実施例１と同じ患者の唾液２５０μＬに唾液の前処理液を１００μＬ加えて混合したものを実施例１と同様の免疫クロマトグラフィー法を用いて試験を行った。抗体反応は全く確認できなかった。
＜比較例２＞

【0079】

０．２ｍｏｌ／Ｌ塩化カリウム５０ｍＬと０．２ｍｏｌ／Ｌ塩酸６．７ｍＬとを混合し、塩酸−塩酸カリウムバッファを作製した。
この緩衝液に塩化アンモニウム濃度が０．５ｍｏｌ／Ｌとなるように塩化アンモニウムを添加しＡ液とした。

【0080】

非イオン性界面活性剤としてポリエチレングリコールモノオクチルフェニルエーテル（和光純薬社製）を水に添加し５重量％の水溶液としたものをＢ液とした。
Ａ液とＢ液を等量混ぜ合わせｐＨ２．２の唾液の前処理液を作製した。

【0081】

実施例１と同じ患者の唾液２５０μＬに唾液の前処理液を１００μＬ加えて混合したものを実施例１と同様の免疫クロマトグラフィー法を用いて試験を行った。

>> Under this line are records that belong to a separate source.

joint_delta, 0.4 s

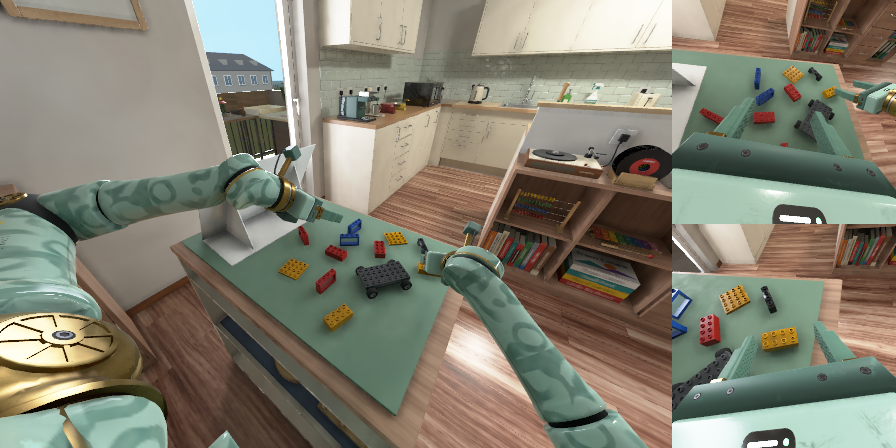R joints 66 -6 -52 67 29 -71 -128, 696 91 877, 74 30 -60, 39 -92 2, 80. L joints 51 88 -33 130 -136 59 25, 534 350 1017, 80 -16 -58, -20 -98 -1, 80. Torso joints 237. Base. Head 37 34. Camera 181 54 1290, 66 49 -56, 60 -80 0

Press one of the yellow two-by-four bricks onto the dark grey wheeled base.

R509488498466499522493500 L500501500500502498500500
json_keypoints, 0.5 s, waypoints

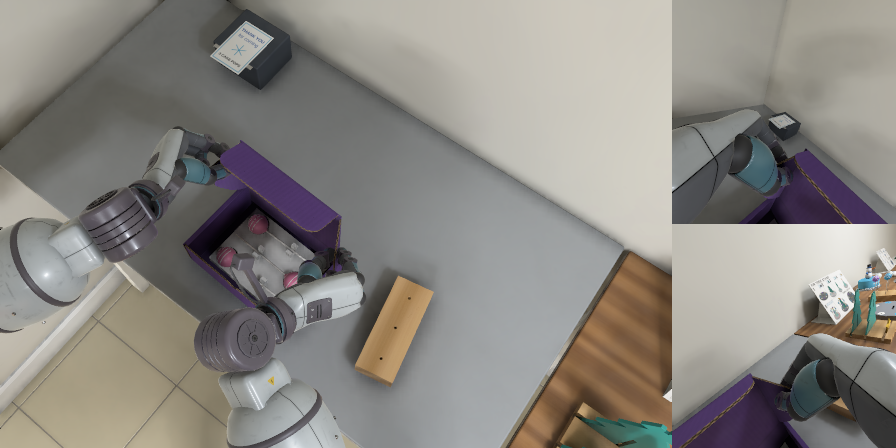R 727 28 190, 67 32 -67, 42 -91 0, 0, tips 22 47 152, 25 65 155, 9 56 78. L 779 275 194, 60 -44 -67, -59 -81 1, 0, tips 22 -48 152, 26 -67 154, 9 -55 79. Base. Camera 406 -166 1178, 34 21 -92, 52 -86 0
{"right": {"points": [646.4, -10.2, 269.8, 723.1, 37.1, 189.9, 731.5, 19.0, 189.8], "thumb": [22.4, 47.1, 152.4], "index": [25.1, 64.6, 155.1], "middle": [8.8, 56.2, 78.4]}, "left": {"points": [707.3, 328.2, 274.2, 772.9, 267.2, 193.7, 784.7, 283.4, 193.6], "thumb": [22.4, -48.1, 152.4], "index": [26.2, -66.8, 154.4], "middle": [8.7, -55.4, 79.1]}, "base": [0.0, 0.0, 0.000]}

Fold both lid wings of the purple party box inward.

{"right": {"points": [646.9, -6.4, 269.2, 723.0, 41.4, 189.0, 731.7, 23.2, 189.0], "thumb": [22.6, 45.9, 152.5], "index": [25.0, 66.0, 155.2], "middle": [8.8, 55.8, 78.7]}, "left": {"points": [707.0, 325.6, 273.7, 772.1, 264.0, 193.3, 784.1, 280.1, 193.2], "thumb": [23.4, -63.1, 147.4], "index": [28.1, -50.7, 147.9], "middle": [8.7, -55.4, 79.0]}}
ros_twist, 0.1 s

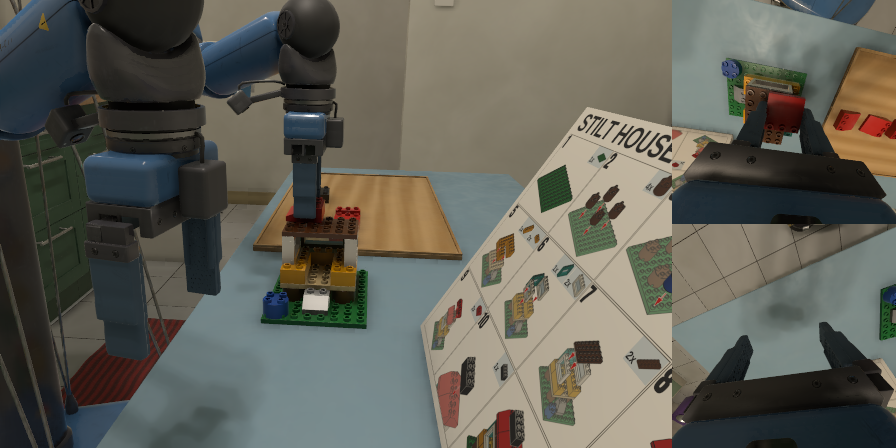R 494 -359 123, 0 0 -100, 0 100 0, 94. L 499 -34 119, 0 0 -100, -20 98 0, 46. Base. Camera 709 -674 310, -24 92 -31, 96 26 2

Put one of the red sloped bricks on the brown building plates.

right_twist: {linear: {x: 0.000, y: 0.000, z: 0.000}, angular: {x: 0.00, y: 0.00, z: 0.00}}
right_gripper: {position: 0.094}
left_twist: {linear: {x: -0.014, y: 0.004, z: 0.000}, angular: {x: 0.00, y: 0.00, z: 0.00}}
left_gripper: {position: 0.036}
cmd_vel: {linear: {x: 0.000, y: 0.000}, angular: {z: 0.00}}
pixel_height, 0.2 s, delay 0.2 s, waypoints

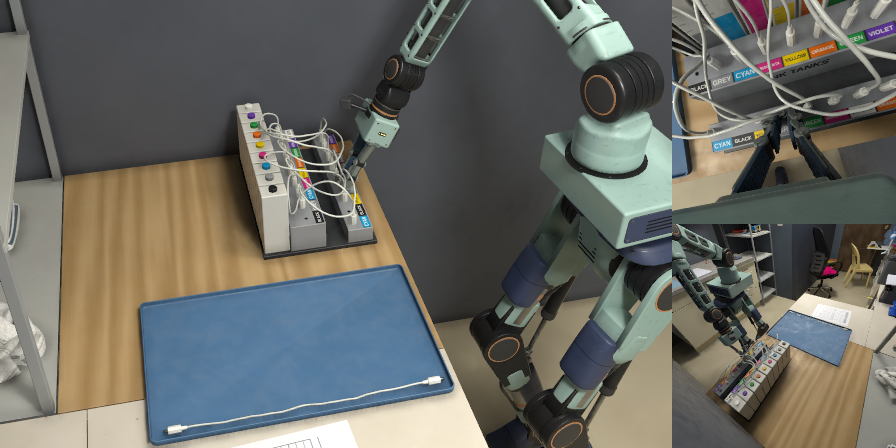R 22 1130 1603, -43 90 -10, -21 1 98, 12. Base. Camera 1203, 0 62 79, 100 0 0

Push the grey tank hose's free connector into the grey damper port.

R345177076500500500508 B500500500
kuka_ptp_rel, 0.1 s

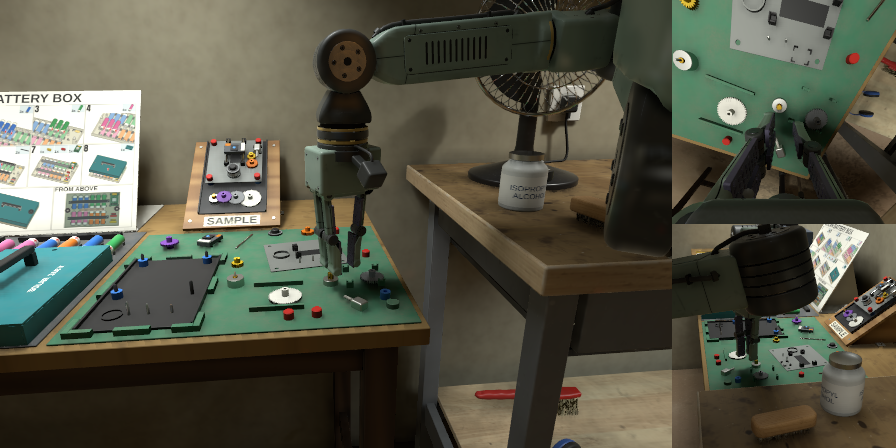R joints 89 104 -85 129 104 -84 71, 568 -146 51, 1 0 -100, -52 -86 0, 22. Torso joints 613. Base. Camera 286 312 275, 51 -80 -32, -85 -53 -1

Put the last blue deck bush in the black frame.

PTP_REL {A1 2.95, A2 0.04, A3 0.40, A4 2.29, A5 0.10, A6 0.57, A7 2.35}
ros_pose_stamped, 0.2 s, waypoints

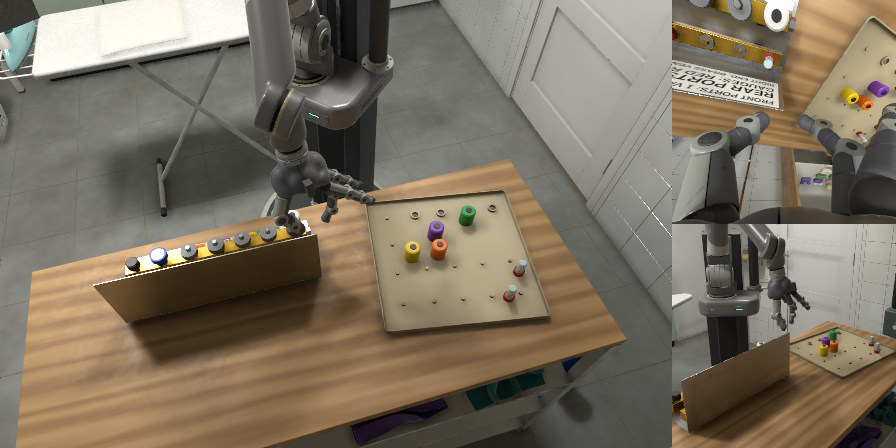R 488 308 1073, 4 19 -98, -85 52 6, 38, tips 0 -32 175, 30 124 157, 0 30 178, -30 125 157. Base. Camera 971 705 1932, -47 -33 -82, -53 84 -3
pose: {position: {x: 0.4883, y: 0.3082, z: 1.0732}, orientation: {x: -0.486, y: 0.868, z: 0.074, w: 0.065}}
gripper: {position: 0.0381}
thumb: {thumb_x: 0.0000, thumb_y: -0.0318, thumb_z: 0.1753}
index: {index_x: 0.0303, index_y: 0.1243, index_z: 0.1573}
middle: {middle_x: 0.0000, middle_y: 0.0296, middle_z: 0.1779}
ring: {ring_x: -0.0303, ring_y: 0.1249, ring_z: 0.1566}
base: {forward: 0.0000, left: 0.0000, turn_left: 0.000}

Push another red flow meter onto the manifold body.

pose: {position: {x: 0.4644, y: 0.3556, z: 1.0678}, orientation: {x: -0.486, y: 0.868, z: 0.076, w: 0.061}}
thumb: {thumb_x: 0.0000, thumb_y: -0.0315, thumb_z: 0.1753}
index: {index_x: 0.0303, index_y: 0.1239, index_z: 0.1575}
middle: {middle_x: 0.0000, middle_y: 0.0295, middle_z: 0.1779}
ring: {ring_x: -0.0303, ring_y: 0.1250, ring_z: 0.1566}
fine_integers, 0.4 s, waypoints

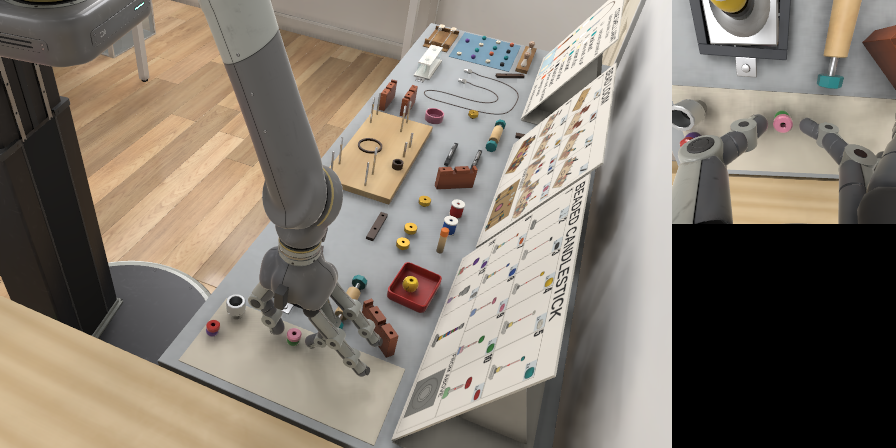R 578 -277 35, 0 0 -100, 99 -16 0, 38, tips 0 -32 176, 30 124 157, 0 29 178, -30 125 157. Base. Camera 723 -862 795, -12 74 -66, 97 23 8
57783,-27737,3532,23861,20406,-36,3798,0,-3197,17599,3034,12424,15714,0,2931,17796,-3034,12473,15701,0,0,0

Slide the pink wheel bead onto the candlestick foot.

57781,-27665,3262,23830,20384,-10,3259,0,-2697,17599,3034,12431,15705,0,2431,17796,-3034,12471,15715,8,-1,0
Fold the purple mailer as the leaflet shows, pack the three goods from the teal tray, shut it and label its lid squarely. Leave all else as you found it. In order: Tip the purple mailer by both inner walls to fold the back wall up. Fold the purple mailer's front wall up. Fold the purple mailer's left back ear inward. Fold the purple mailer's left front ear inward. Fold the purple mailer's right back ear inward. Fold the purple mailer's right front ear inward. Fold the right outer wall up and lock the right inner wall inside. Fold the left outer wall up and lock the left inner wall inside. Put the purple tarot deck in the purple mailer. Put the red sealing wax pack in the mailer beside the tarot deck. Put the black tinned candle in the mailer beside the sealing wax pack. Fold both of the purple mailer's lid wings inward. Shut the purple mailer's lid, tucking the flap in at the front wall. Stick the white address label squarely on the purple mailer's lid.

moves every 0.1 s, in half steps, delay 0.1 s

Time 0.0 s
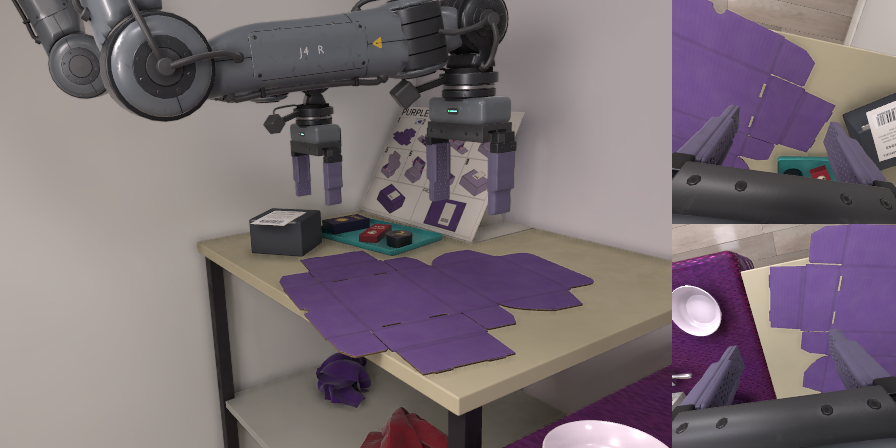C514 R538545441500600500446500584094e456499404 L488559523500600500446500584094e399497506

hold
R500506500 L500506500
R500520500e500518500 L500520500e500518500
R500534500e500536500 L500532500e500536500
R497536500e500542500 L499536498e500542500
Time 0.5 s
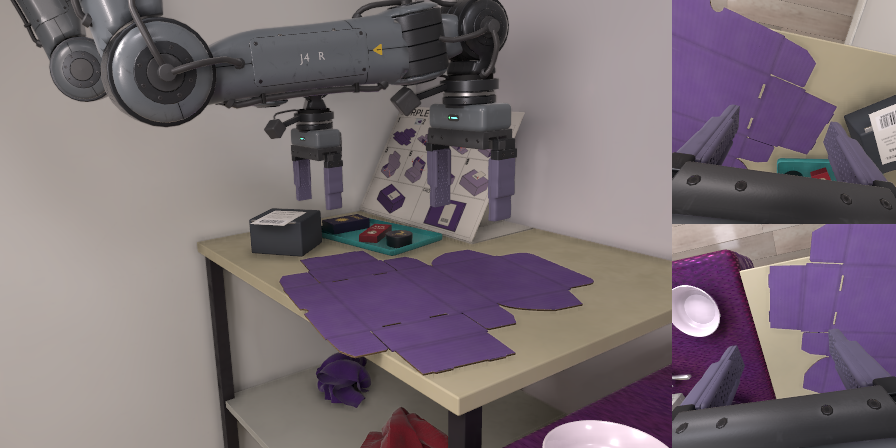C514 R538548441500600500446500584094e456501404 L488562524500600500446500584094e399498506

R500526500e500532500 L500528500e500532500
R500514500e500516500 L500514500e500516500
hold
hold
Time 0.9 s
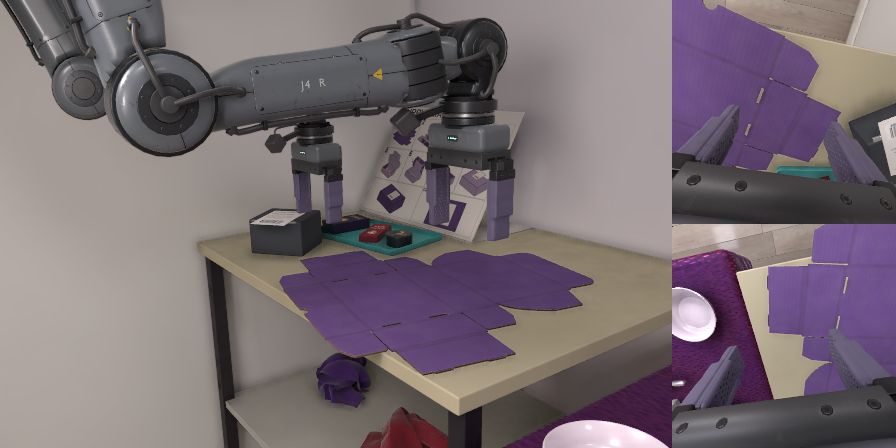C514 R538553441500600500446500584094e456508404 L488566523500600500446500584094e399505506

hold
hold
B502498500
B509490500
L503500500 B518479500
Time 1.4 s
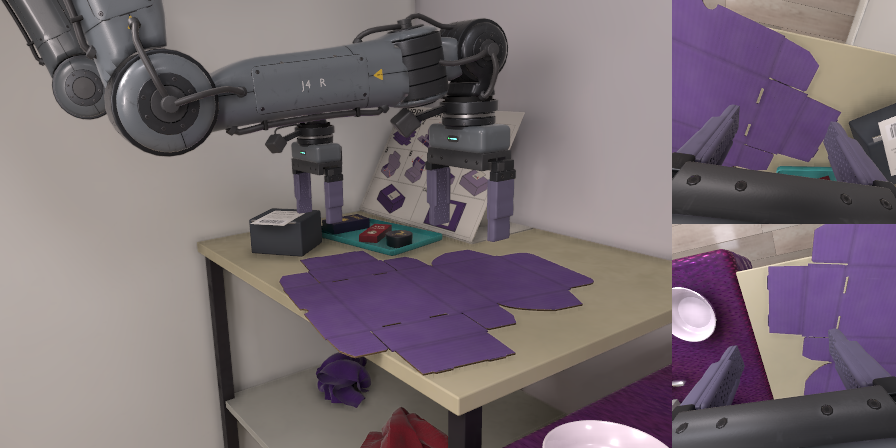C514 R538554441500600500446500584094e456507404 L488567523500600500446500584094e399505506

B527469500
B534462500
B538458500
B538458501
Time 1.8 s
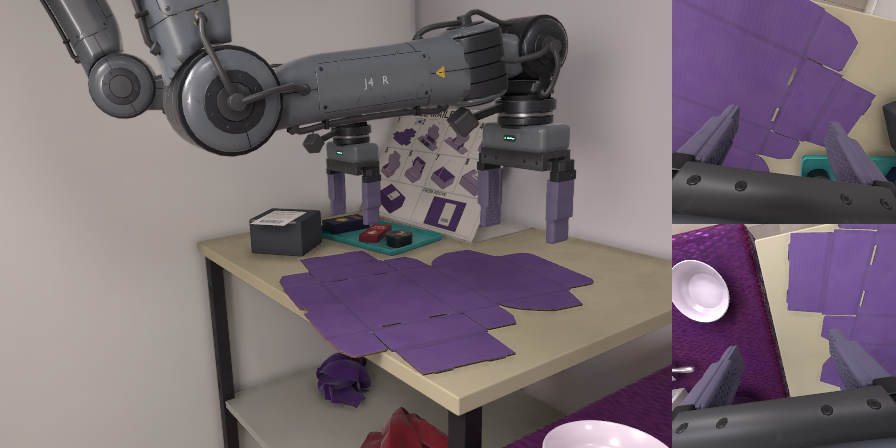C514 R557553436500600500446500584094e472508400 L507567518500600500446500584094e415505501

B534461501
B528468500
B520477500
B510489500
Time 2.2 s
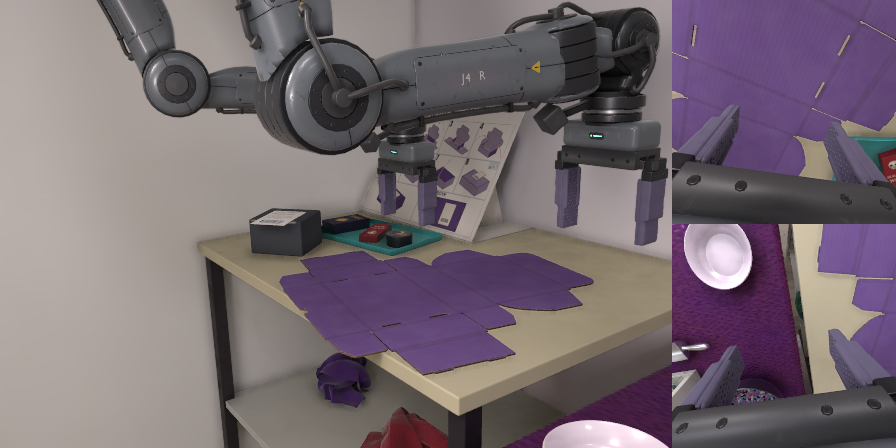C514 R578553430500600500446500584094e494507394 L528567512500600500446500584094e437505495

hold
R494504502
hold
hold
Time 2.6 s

抗体反応は全く確認できなかった。
＜比較例３＞

【0082】

０．１ｍｏｌ／Ｌクエン酸２４．３ｍＬと０．２ｍｏｌ／Ｌリン酸水素二ナトリウム２５．７ｍＬを混合し、クエン酸リン酸バッファを作製した。
この緩衝液にリン酸カルシウム濃度が０．５ｍｏｌ／Ｌとなるようにリン酸カルシウムを添加しＡ液とした。

【0083】

非イオン性界面活性剤としてポリエチレングリコールモノオクチルフェニルエーテル（和光純薬社製）を水に添加し１０重量％の水溶液としたものをＢ液とした。
Ａ液とＢ液を等量混ぜ合わせｐＨ５の唾液の前処理液を作製した。

【0084】

実施例１と同じ患者の唾液２５０μＬに唾液の前処理液を１００μＬ加えて混合したものを実施例１と同様の免疫クロマトグラフィー法を用いて試験を行った。抗体反応は全く確認できなかった。